"Engadget":http://engadget.com points out that "Ars Technica":http://arstechnica.com/reviews/os/mac-os-x-10-5.ars/ has a great review of Leopard. I'm inclined to agree. Great analysis of the user interface and the move to gratuitous but highly demoable features like "transparency in Aero":http://en.wikipedia.org/wiki/Windows_Aero and I hadn't realized that Apple's user interface guidelines were so out of date, there is actually a "wiki":http://indieHIG.com which adds to it.
His discussion of "kernel":http://arstechnica.com/reviews/os/mac-os-x-10-5.ars/5 improvements makes me wish I still had a simple job just working on the guts of computers. BAsically his main point is that operating system benchmarks aren't the point, but having great applications performance is what matters, so Leopard kernel focuses quite a bit on scheduling so applications are responsive. The main amazing thing is the source for the kernel is available for developers to look at and it looks like and is Unix. How cool is that.
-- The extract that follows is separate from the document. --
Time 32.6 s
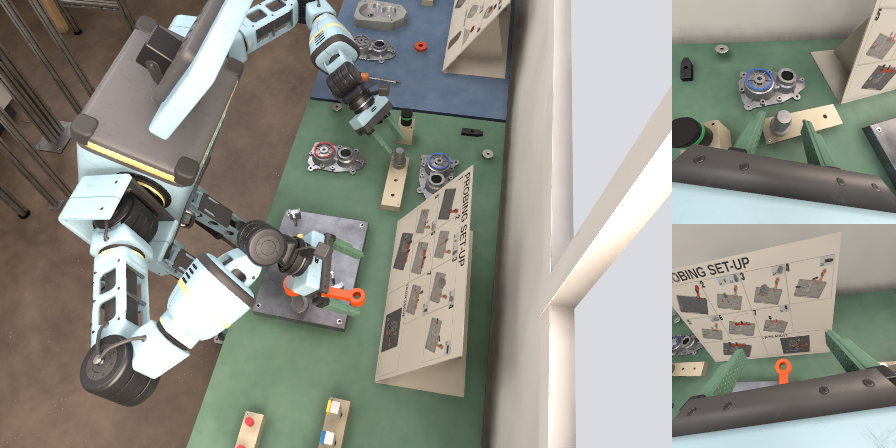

They can add open source features as needed like dtrace which is a really powerful debugging tool for instance. In many ways, by the move to Unix, they are on a very large development platform with many other folks.
Finally at "folklore.org":http://www.folklore.org/StoryView.py?story=Round_Rects_Are_Everywhere.txt there's a wonderful story about how round rectangles are everywhere because of Steve Jobs and of all things, the Lisa. [Plus this great factoid that the sum of any set of odd numbers is a perfect square, how cool is that!).